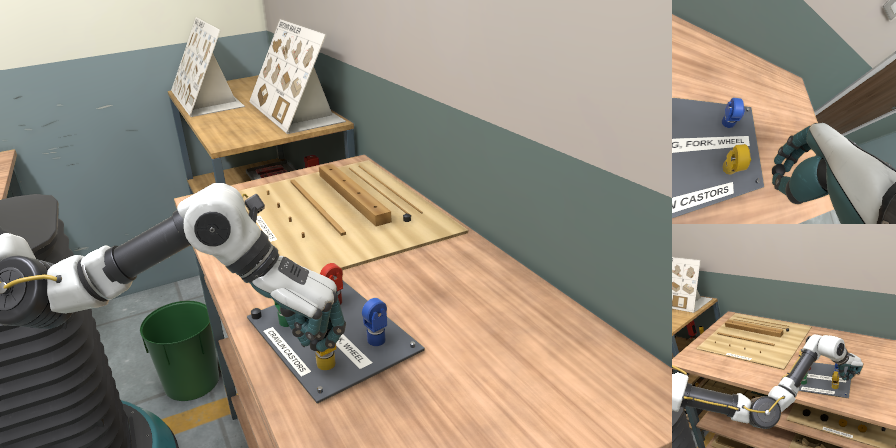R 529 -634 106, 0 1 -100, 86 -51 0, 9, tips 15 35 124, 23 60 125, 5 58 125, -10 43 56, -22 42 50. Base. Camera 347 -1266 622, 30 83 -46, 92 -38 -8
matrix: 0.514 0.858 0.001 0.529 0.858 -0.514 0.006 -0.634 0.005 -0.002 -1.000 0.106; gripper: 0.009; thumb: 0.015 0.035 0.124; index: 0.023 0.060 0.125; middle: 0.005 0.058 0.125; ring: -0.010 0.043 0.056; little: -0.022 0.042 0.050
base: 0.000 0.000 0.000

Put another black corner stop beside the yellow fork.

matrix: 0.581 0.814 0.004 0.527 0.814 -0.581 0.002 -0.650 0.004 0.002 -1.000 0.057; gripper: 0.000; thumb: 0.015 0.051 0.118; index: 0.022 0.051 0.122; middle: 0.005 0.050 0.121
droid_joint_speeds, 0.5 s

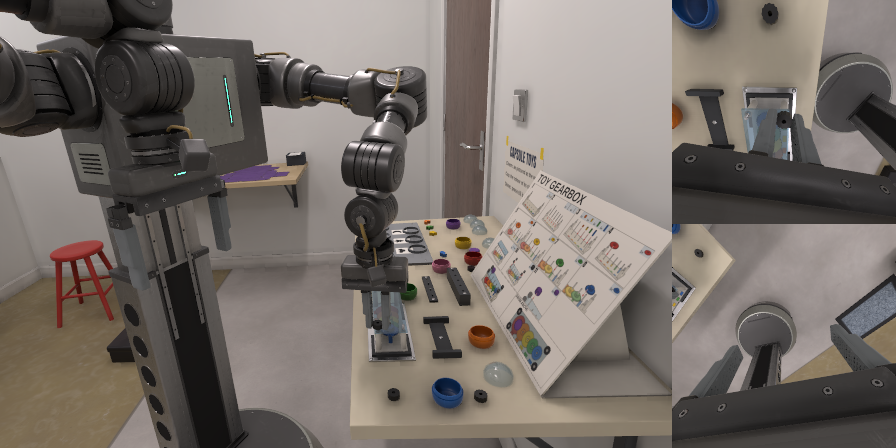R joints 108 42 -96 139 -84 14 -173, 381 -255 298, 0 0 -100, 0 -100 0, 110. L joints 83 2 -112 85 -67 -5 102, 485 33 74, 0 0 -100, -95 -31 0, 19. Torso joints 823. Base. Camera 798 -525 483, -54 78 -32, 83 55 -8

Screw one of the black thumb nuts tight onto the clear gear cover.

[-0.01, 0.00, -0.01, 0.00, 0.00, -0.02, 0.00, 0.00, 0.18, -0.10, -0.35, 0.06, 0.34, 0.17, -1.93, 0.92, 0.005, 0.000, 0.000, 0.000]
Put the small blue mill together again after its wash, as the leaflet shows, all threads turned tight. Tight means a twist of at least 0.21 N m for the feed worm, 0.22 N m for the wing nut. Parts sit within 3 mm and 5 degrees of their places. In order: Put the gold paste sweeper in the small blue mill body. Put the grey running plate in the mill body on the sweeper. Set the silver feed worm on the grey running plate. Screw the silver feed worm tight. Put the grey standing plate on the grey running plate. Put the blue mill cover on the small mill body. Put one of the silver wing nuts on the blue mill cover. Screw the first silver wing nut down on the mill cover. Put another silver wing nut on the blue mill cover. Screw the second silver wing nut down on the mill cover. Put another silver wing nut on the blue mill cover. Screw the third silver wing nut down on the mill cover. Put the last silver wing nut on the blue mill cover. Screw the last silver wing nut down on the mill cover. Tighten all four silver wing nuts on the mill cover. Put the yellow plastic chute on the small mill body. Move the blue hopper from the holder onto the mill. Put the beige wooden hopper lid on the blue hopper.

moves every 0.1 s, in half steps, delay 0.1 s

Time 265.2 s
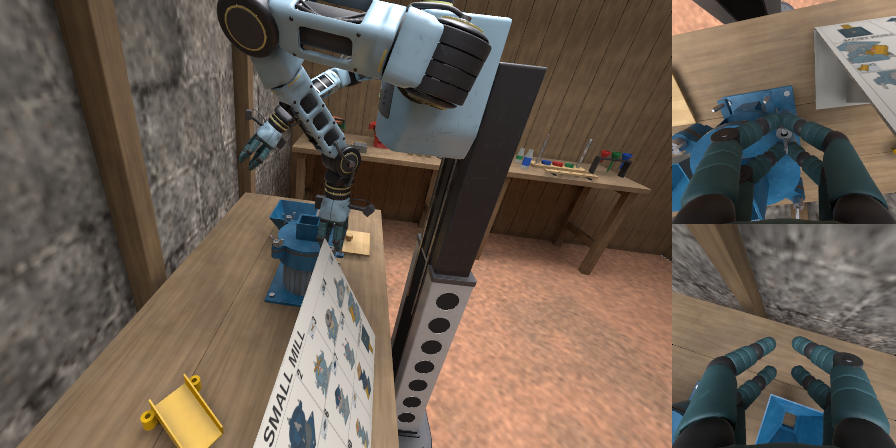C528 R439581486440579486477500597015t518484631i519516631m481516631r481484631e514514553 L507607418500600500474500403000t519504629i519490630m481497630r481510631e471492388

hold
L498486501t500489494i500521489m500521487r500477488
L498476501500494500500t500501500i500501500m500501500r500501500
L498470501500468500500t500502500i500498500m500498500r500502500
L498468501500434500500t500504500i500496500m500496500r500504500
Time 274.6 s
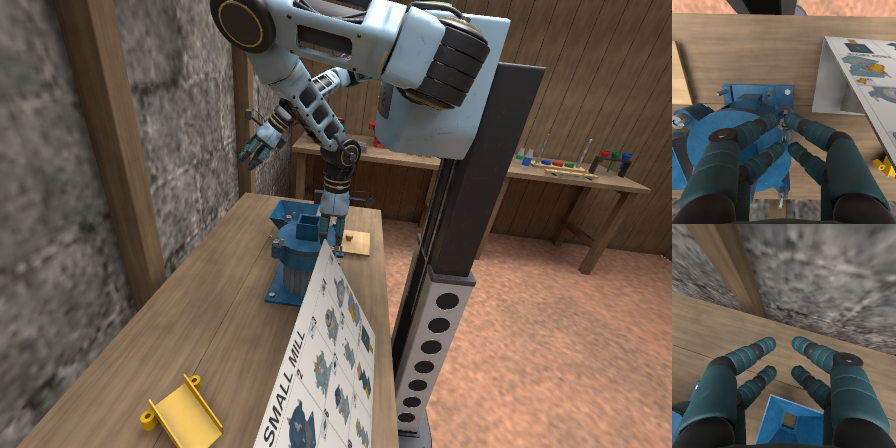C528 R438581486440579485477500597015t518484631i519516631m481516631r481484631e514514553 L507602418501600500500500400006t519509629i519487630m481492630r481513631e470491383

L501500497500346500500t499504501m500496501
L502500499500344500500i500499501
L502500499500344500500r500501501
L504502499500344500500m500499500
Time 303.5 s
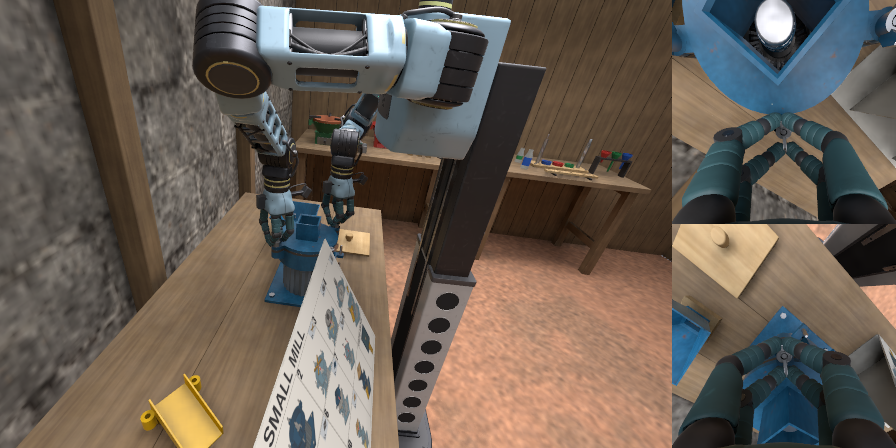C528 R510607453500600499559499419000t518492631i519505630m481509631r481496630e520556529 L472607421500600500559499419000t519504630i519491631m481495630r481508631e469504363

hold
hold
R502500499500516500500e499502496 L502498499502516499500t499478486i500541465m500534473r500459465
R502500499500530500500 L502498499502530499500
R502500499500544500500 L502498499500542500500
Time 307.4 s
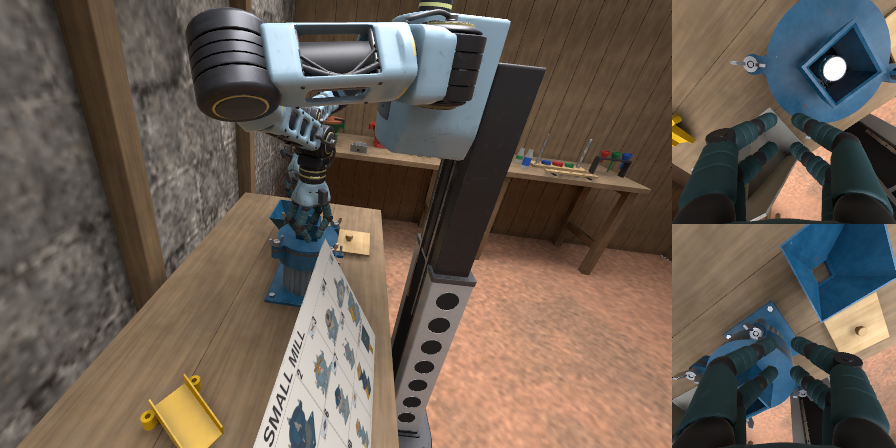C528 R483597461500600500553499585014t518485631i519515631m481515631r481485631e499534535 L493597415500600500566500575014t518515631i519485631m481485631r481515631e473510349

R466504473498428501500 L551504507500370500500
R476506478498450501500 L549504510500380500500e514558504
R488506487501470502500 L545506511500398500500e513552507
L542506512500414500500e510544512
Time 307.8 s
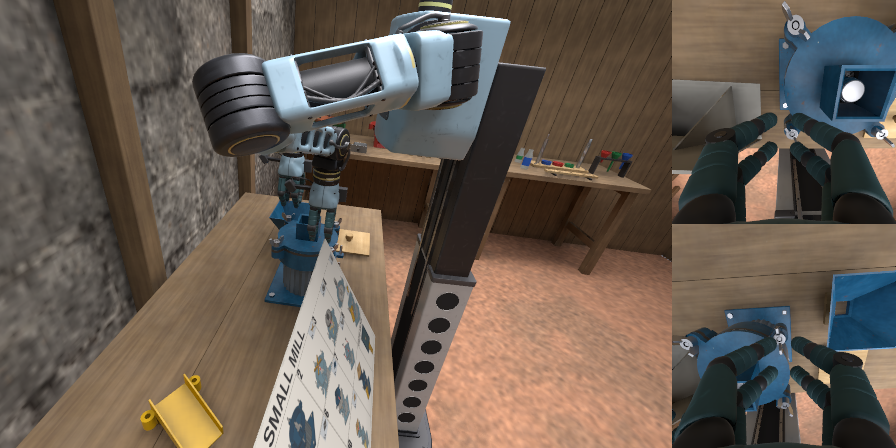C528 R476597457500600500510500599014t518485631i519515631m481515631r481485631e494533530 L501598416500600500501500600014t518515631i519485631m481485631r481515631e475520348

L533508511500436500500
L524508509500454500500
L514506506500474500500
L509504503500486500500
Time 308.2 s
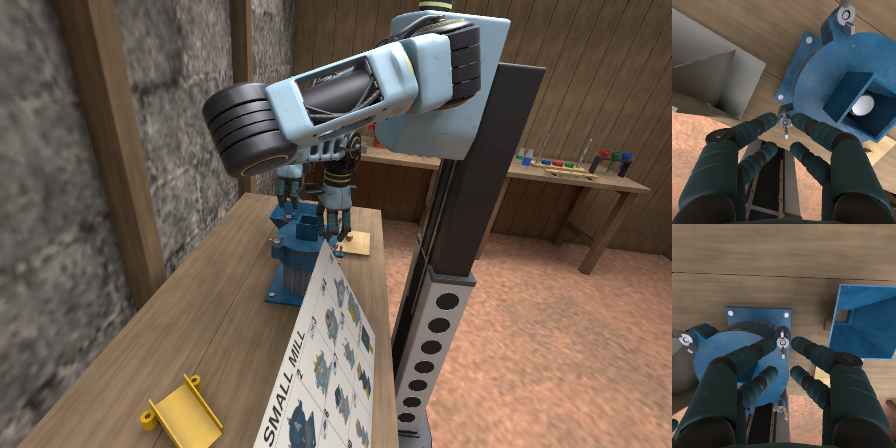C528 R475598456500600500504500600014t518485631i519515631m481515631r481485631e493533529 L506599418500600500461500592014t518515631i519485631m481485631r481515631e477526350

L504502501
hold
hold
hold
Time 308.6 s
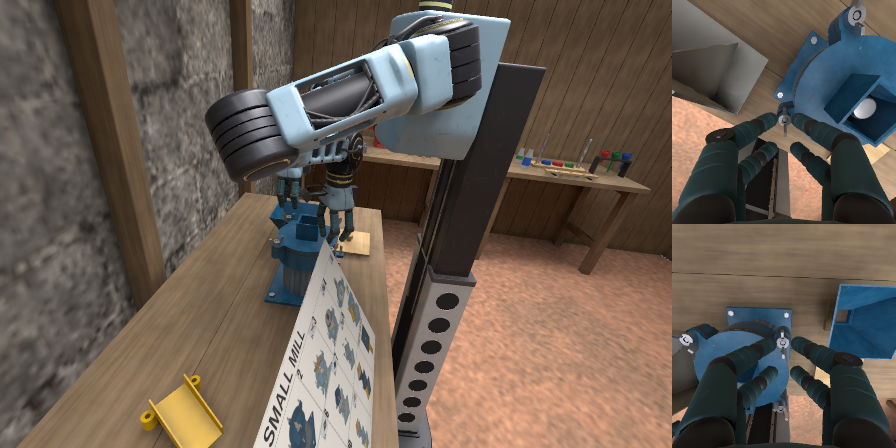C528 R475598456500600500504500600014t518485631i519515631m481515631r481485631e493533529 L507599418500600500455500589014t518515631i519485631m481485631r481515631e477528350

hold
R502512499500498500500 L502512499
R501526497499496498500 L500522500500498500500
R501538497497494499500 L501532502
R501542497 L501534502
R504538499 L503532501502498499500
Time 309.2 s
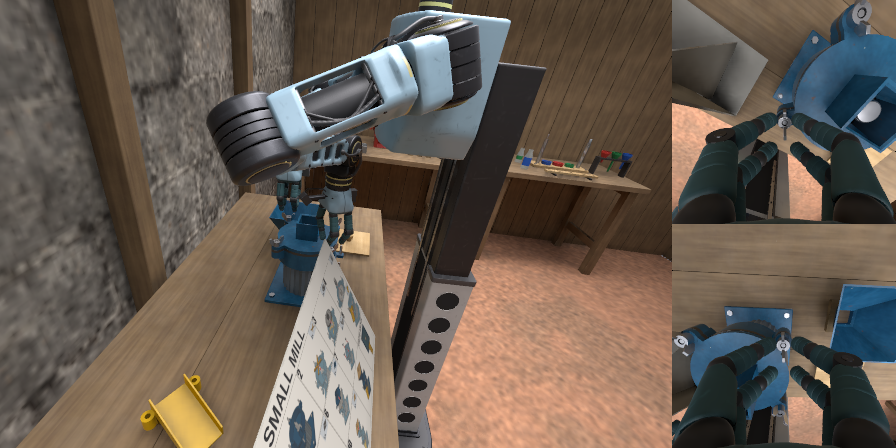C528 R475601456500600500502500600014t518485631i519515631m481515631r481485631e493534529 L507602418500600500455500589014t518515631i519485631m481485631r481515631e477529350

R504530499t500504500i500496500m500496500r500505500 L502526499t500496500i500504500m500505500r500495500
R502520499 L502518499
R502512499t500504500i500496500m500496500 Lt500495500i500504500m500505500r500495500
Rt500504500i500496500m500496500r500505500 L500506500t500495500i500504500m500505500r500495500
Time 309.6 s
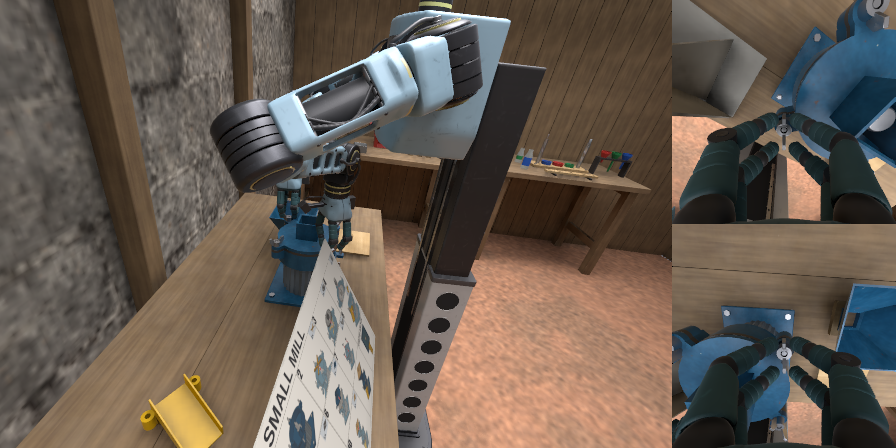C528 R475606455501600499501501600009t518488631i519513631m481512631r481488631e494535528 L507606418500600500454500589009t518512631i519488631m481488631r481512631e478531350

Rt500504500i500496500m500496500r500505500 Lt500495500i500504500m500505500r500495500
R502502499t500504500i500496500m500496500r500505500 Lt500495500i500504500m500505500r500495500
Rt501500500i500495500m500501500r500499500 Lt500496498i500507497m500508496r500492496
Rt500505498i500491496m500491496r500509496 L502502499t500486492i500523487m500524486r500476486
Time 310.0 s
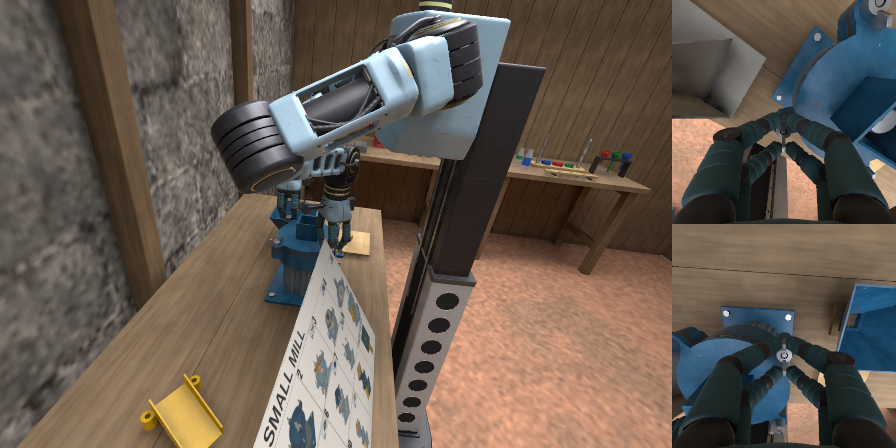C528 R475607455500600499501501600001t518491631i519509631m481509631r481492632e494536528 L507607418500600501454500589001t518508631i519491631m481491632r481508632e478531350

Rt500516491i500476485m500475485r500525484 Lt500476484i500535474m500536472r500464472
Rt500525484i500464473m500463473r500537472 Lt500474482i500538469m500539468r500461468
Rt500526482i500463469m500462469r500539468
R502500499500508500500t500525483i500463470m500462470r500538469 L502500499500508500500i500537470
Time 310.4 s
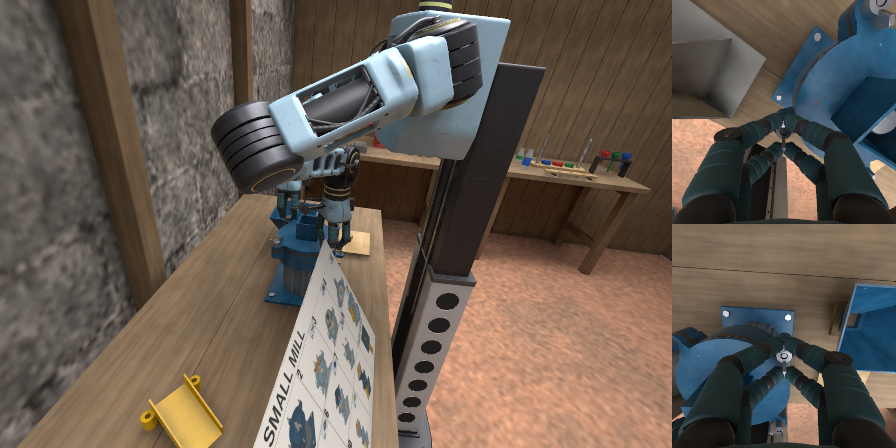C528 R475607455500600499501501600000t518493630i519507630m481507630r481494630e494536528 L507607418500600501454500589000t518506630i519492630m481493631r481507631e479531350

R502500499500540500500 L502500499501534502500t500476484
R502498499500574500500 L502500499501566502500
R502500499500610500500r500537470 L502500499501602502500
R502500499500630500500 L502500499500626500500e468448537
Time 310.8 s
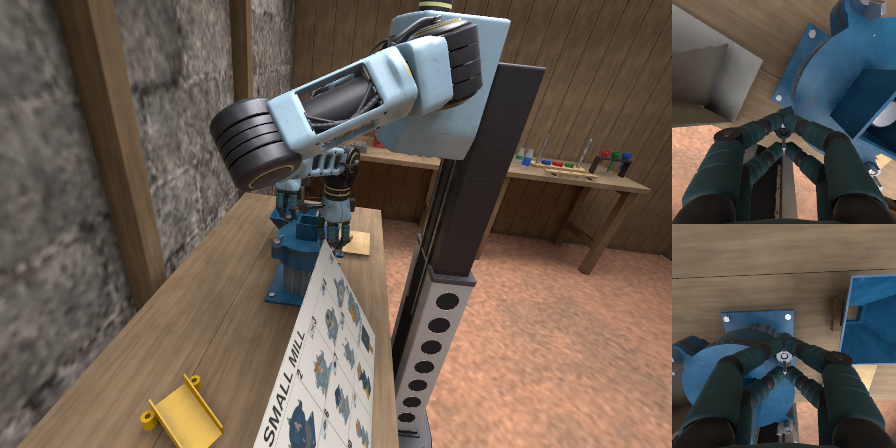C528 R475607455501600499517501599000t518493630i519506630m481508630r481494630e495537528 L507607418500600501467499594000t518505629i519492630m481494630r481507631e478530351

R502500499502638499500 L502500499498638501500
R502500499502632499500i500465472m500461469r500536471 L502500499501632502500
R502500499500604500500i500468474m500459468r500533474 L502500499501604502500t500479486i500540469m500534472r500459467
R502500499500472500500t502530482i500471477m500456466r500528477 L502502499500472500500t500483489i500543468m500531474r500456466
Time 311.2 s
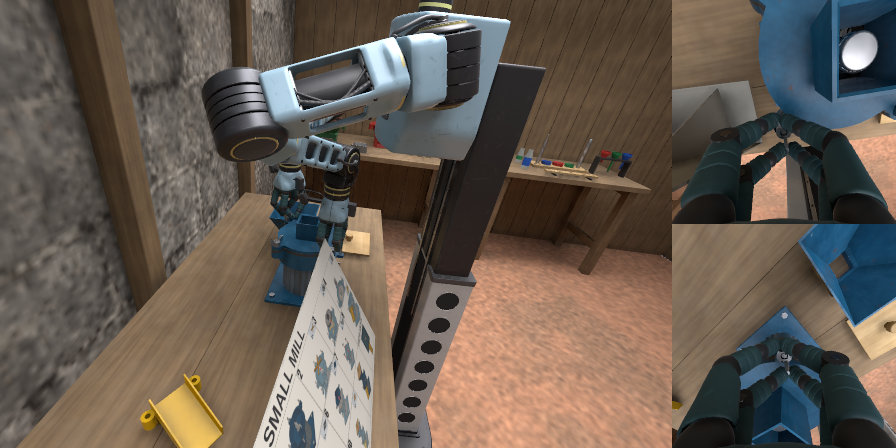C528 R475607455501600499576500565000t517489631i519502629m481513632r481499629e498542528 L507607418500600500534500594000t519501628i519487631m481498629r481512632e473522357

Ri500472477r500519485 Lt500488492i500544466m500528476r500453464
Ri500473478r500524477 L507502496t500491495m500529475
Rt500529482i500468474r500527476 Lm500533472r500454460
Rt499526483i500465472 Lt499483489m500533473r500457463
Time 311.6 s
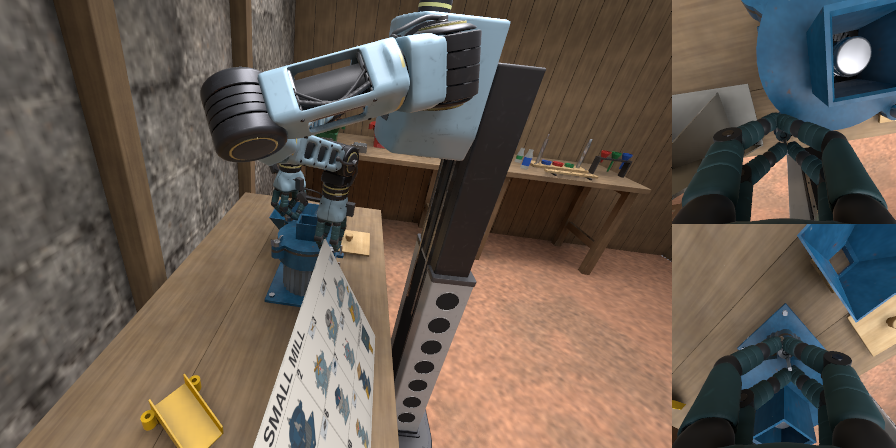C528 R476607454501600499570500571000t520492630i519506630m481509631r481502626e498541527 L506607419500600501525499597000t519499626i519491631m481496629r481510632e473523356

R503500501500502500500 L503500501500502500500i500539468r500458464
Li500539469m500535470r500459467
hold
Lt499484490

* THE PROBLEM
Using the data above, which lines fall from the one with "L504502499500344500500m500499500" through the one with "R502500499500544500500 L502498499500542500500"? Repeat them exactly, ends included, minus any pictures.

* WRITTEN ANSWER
L504502499500344500500m500499500
Time 303.5 s
C528 R510607453500600499559499419000t518492631i519505630m481509631r481496630e520556529 L472607421500600500559499419000t519504630i519491631m481495630r481508631e469504363

hold
hold
R502500499500516500500e499502496 L502498499502516499500t499478486i500541465m500534473r500459465
R502500499500530500500 L502498499502530499500
R502500499500544500500 L502498499500542500500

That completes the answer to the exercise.